The Indian Computer Emergency Response Team (CERT-In) under the Ministry of Electronics and Information Technology has issued a warning for Google Chrome users. It has notified multiple vulnerabilities in Google Chrome that could allow remote attackers to execute arbitrary code and bypass security restrictions on targeted systems.
No, not all users of Google Chrome are affected by the vulnerability. As per the advisory, Google Chrome users running versions prior to Google Chrome 104.0.5112.101 are at the risk. If you are running an old version of Google Chrome, it is advised to update the browser version on your laptop.
What does the warning say?
In its warning, CERT-In says that multiple vulnerabilities have been detected in Google Chrome browser “which could allow a remote attacker to execute arbitrary code and security restriction bypass on the targeted system.”
“These vulnerabilities exist in Google Chrome due to use after free in FedCM, SwiftShader, ANGLE, Blink, Sign-in Flow, Chrome OS Shell; Heap buffer overflow in downloads, insufficient validation of untrusted input in intents, insufficient policy enforcement in Cookies and inappropriate implementation in extensions API,” it further adds.

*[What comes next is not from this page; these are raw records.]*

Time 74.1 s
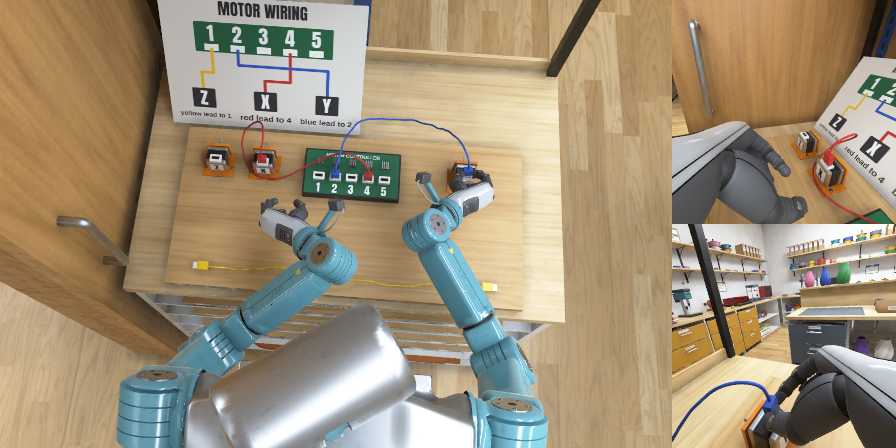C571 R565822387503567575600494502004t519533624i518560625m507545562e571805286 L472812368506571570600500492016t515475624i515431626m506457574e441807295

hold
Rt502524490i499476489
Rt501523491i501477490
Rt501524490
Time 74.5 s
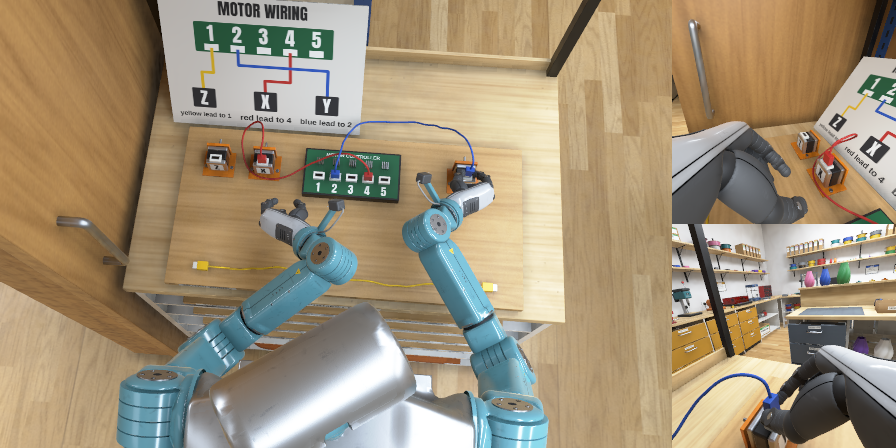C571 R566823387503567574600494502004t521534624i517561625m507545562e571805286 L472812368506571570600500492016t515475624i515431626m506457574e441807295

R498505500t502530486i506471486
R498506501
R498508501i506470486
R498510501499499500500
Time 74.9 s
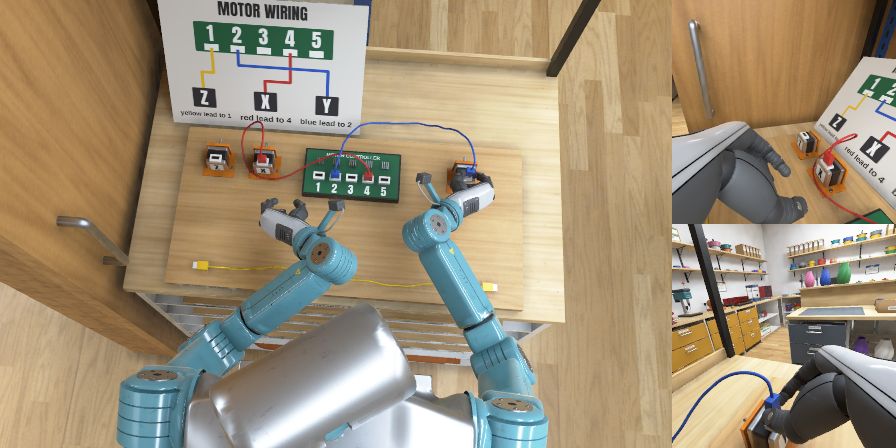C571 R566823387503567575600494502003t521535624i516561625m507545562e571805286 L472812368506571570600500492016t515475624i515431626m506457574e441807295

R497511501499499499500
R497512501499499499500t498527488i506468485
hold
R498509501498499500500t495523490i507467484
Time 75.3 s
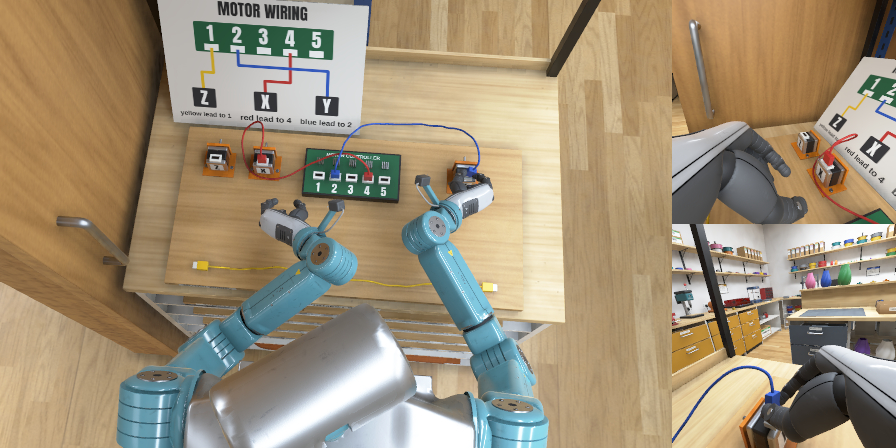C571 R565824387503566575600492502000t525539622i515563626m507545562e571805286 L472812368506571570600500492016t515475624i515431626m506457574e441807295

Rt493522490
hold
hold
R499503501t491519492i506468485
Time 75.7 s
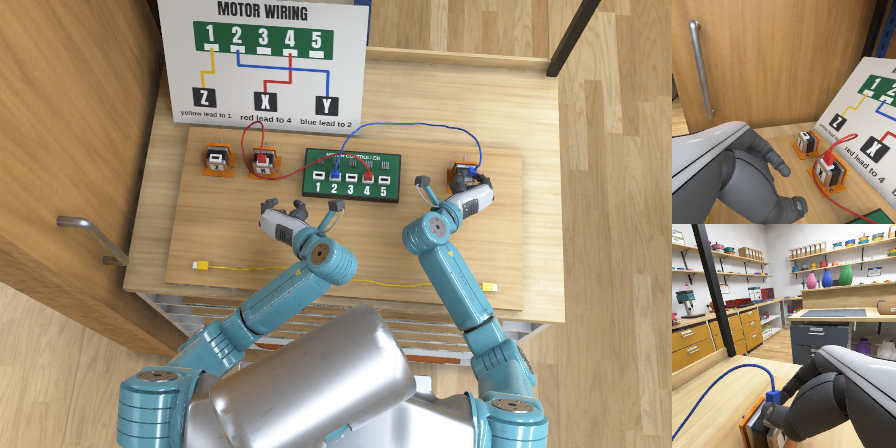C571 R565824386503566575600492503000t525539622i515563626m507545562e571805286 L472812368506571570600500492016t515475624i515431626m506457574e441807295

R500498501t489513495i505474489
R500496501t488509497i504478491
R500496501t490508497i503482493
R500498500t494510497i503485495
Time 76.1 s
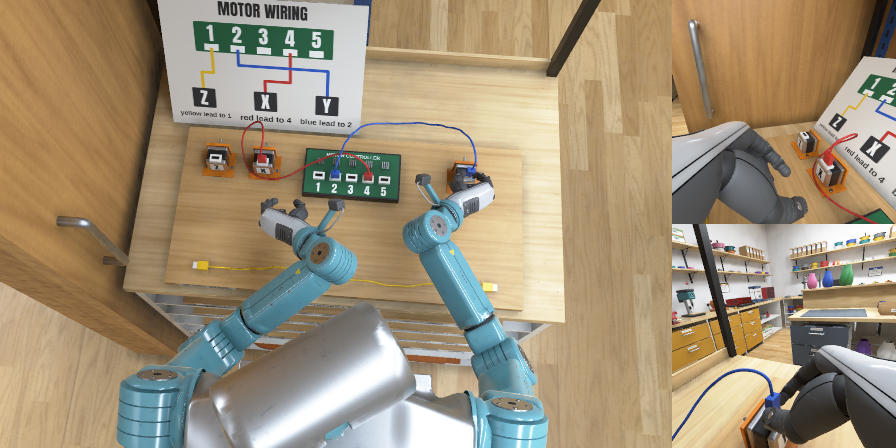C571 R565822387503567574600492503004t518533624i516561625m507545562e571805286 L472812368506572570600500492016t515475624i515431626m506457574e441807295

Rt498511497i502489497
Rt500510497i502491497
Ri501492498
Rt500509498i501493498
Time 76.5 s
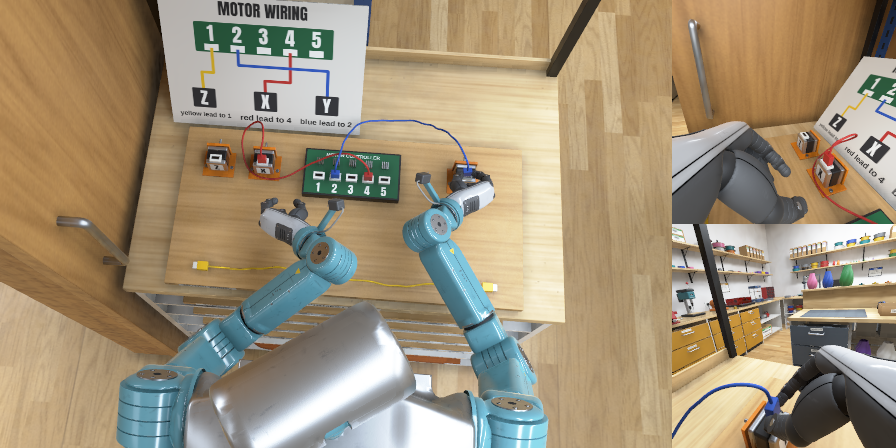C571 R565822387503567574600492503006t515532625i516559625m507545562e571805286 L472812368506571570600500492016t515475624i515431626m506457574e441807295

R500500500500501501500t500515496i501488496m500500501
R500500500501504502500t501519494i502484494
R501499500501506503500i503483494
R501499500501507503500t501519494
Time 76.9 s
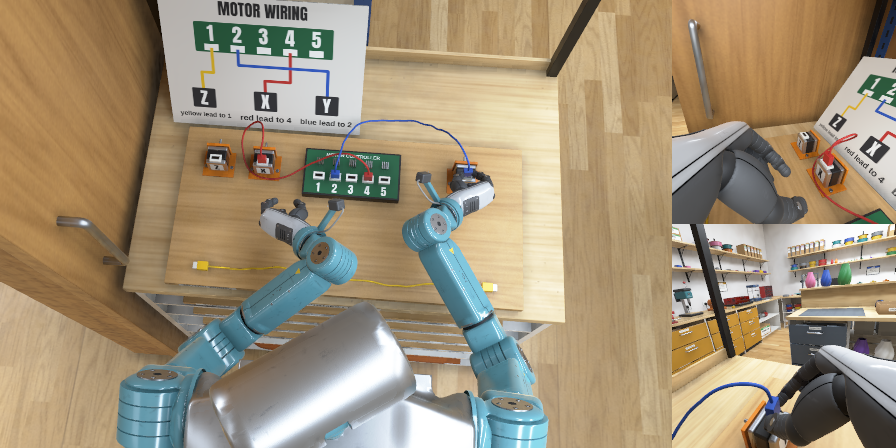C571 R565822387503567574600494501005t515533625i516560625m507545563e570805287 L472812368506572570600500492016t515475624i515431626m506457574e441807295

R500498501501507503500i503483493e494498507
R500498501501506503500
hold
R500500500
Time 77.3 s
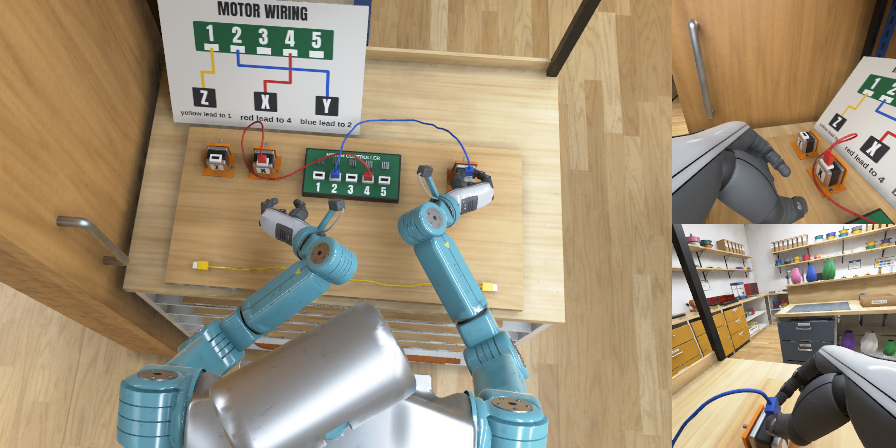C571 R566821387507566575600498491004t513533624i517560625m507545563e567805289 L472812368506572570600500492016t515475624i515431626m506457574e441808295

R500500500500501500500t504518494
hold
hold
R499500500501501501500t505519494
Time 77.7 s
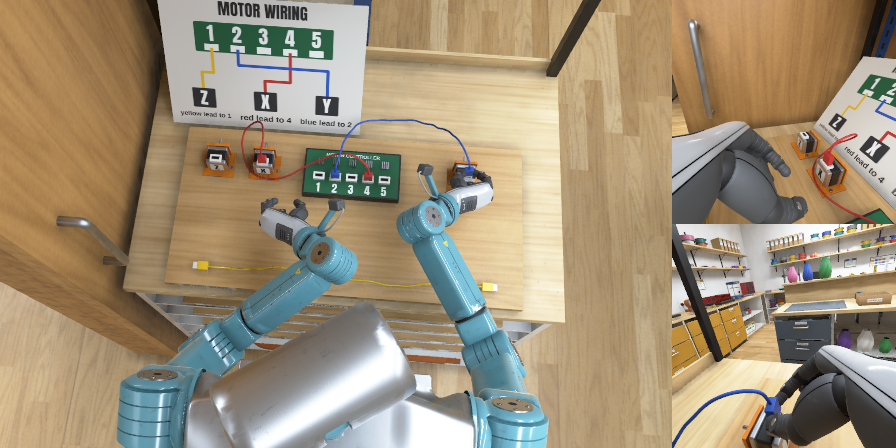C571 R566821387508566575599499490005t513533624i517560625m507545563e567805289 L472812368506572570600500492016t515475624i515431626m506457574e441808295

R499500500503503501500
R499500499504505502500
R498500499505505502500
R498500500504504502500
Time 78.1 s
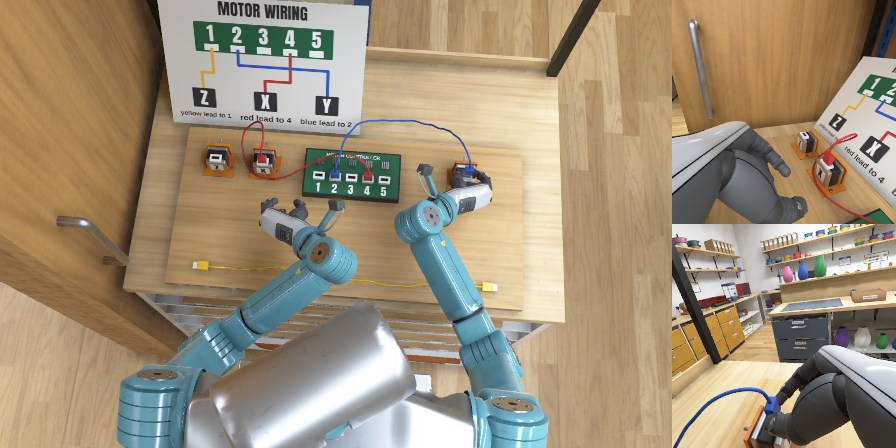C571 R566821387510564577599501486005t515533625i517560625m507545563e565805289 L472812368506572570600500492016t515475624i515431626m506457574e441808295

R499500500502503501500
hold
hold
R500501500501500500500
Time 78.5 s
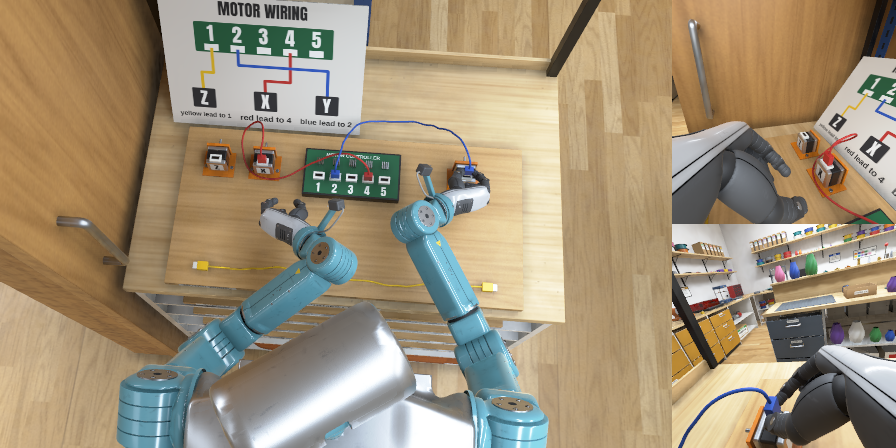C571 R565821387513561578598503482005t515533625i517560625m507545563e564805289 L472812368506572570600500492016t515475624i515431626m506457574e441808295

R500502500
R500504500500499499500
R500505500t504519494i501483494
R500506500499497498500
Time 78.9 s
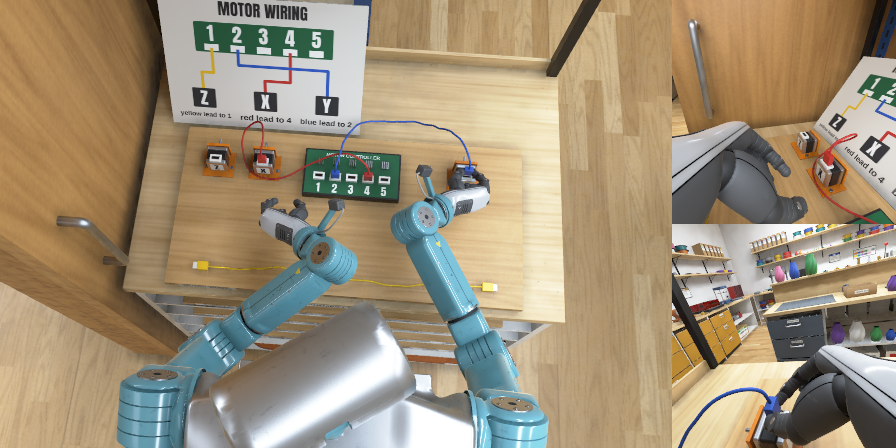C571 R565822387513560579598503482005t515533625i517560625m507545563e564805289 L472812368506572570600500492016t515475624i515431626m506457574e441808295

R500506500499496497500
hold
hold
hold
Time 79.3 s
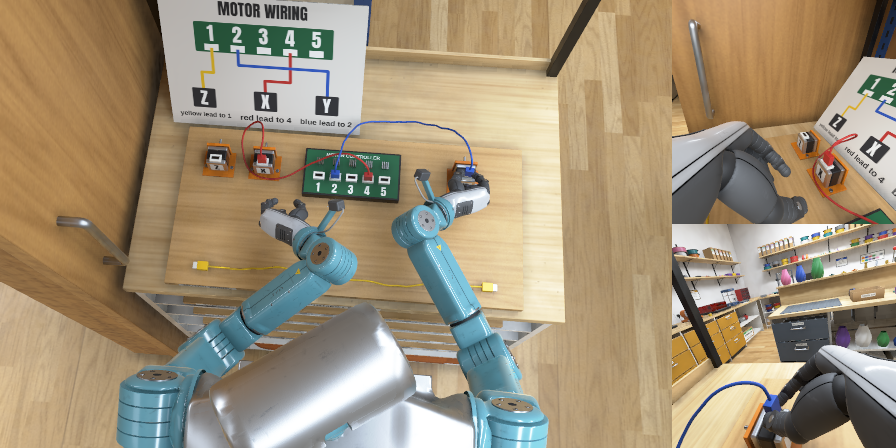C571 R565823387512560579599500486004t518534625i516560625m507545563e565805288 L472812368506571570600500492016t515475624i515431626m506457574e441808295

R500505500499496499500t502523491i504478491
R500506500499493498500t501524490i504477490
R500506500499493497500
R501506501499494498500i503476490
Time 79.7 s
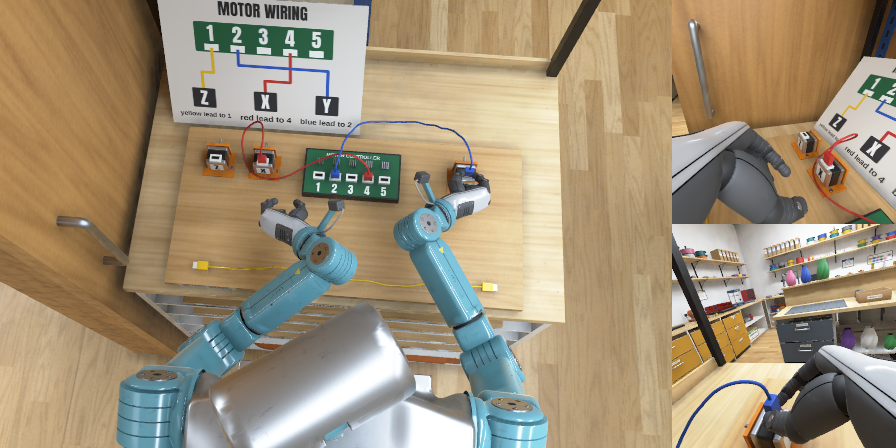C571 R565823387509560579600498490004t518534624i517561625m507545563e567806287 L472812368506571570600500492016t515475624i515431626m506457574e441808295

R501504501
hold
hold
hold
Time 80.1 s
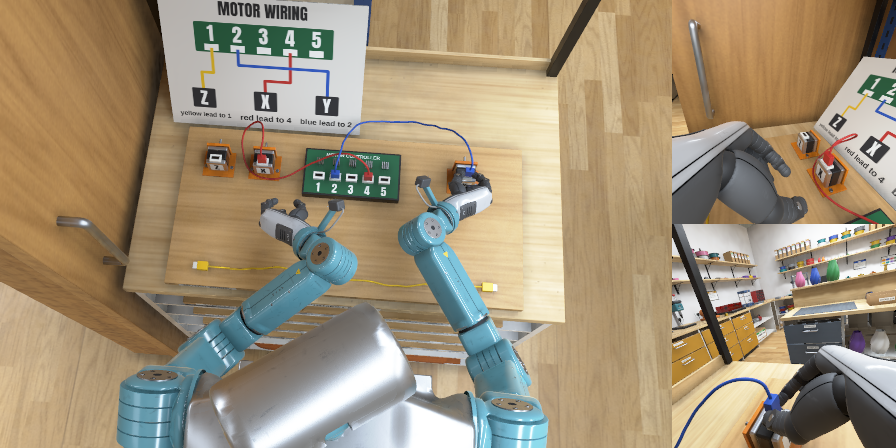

The vulnerability (CVE-2022-2856) is being exploited in the wild. Users are advised to apply patches urgently, the advisory says.
Earlier this week, CERT-In issued an advisory for Apple users, warning them against a vulnerability existing in iOS and iPadOS version prior to 15.6.1, and macOS Monterey version prior to 12.5.1. In its warning, the central organization said that it could allow a remote attacker to exploit vulnerabilities by enticing a victim to open a specially-crafted file.
Apple has also disclosed serious security vulnerabilities for iPhones, iPads and Macs that could potentially allow attackers to take complete control of these devices. The company said it is “aware of a report that this issue may have been actively exploited”, and has asked its users to update their software. Apple did not disclose whether it had information regarding the extent to which the issue has been exploited. The Cupertino-based company has already released two security reports about the issue.